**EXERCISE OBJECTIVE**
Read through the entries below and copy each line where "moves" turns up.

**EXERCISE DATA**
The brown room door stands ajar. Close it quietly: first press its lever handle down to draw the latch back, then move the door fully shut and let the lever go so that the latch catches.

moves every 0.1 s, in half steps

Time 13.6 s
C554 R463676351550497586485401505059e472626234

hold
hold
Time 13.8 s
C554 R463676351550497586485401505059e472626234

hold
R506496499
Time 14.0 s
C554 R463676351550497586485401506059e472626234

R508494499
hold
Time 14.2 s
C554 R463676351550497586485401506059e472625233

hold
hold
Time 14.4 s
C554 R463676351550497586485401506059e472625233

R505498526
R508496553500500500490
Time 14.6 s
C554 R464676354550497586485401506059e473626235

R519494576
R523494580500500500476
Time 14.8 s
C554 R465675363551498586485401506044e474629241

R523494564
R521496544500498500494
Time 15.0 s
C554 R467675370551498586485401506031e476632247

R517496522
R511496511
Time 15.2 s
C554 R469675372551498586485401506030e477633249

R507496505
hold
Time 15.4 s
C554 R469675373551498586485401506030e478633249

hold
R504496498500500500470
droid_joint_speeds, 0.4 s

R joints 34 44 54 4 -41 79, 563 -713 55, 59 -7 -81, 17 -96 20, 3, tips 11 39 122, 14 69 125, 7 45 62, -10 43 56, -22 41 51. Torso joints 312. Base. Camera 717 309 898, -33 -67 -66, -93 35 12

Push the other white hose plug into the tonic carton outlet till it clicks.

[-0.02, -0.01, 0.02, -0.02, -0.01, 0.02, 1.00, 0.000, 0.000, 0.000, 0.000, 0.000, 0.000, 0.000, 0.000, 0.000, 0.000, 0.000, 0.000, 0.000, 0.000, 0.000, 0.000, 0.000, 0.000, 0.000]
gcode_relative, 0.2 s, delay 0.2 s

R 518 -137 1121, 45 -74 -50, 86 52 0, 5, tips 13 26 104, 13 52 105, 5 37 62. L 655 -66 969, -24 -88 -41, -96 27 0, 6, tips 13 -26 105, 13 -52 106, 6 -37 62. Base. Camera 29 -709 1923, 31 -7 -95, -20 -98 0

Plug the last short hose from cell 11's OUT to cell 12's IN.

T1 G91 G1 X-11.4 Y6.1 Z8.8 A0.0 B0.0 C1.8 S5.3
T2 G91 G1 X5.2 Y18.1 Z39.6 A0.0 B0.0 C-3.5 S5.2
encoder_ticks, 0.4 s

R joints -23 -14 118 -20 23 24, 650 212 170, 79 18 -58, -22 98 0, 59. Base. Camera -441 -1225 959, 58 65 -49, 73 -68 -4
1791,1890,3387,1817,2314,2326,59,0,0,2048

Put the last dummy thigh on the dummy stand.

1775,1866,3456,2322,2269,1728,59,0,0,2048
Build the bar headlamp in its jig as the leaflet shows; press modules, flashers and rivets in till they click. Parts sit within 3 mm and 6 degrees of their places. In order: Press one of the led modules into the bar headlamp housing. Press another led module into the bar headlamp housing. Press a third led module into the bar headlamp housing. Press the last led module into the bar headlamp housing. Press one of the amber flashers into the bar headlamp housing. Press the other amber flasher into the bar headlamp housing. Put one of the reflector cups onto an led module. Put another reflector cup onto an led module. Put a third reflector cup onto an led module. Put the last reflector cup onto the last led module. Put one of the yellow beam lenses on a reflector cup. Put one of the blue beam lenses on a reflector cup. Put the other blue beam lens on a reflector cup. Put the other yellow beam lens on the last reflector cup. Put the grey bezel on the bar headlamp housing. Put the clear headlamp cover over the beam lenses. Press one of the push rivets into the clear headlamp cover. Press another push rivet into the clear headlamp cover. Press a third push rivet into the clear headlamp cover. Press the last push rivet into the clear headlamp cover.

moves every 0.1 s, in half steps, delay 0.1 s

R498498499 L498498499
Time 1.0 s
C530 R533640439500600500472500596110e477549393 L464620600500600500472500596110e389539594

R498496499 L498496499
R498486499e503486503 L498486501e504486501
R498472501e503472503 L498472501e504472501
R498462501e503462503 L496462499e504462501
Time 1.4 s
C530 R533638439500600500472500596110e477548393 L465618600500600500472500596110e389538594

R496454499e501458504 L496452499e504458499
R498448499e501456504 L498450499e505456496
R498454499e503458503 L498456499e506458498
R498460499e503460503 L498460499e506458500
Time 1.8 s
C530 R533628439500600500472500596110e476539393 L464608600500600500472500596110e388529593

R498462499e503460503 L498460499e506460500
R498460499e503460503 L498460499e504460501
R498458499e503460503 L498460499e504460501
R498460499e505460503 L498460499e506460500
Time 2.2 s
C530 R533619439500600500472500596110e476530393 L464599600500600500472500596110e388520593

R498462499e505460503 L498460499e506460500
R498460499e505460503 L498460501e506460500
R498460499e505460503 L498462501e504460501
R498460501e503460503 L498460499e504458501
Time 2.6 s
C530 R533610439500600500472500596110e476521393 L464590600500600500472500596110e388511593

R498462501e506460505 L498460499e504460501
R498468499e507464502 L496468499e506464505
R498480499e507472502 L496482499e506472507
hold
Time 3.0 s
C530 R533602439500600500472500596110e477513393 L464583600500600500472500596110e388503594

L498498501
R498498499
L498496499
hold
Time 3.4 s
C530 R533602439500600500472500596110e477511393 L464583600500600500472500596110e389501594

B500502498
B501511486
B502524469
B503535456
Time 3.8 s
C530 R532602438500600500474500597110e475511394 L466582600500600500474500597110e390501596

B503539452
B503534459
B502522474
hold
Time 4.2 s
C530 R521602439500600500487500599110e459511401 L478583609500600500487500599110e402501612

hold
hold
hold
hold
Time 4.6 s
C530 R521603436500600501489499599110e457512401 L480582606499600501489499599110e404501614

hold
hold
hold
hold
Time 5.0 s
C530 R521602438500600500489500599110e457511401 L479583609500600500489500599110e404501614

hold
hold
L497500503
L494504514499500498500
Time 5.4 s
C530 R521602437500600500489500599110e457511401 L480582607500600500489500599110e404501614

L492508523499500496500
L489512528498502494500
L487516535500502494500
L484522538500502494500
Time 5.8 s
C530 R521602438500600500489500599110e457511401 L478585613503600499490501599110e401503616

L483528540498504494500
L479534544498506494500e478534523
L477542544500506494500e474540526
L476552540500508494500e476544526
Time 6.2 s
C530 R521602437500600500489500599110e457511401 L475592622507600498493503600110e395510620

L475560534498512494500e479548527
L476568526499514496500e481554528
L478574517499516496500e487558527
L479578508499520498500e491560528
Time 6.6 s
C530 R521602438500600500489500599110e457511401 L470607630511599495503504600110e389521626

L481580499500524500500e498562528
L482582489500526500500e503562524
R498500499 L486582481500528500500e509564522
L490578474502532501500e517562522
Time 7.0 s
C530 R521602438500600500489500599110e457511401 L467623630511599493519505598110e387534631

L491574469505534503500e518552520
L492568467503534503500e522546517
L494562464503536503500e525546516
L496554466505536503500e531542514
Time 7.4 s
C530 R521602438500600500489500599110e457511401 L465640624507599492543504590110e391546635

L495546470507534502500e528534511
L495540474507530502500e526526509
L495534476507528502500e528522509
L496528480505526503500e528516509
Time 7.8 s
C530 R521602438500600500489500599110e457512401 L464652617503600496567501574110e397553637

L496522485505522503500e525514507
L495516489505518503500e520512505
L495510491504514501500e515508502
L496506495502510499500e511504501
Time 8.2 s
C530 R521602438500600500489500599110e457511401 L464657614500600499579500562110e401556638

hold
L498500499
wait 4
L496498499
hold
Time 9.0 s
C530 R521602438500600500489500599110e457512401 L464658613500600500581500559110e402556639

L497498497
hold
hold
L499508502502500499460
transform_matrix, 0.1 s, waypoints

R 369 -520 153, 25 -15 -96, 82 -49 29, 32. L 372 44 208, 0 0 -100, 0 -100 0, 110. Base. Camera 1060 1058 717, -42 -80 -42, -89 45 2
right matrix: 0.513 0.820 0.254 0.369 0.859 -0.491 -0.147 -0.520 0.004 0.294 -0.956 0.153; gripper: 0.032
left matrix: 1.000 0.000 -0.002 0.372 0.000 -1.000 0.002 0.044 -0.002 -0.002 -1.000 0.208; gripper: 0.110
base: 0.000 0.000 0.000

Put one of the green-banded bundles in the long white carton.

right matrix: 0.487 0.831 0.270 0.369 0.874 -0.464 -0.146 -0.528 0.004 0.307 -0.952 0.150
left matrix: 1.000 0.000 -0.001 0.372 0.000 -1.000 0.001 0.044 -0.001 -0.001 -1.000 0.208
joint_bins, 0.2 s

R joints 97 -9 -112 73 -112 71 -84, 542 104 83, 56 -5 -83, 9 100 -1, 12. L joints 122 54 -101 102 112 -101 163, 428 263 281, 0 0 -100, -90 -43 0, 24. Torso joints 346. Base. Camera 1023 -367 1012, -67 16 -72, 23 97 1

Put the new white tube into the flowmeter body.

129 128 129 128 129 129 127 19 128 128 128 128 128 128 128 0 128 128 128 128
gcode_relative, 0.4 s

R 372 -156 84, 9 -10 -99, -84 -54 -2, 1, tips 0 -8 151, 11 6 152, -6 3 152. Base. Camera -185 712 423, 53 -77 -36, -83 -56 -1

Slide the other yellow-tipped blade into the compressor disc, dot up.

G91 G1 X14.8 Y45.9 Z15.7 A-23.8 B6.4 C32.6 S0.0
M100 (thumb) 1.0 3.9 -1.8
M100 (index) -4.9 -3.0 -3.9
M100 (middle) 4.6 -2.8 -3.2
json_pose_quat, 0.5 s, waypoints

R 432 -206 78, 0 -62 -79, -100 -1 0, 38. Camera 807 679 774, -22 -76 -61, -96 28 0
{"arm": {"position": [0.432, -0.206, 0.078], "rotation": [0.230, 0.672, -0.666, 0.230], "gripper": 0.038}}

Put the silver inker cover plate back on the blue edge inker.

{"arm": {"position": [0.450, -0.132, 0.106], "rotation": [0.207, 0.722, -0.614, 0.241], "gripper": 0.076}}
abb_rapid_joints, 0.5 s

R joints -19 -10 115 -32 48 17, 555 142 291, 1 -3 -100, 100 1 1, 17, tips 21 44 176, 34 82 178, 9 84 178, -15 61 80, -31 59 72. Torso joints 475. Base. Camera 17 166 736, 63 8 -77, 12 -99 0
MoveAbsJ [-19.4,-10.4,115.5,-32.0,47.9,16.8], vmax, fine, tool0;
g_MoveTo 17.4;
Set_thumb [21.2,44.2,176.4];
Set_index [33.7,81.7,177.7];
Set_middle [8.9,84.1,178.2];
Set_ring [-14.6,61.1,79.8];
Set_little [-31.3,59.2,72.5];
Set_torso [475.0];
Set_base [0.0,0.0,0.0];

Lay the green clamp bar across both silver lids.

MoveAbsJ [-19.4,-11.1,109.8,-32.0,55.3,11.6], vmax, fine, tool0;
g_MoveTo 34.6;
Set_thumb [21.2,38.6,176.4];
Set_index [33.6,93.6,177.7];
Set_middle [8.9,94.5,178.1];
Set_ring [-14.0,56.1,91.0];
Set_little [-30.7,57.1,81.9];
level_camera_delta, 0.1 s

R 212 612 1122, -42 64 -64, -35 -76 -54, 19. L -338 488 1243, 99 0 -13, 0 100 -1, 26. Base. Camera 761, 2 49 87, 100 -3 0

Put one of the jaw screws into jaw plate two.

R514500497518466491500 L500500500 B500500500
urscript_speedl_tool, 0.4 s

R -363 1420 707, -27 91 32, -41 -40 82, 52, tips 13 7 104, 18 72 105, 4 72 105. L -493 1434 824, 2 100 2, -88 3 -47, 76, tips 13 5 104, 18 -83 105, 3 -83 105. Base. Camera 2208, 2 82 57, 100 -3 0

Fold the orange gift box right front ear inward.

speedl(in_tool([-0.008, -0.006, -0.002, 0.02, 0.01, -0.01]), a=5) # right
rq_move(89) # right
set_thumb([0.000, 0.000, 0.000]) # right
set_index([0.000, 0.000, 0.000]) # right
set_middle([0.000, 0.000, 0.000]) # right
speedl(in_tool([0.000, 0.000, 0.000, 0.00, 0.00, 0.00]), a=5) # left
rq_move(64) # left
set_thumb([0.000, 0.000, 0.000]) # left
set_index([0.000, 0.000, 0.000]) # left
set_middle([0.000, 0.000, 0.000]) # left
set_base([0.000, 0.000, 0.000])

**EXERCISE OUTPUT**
moves every 0.1 s, in half steps
moves every 0.1 s, in half steps, delay 0.1 s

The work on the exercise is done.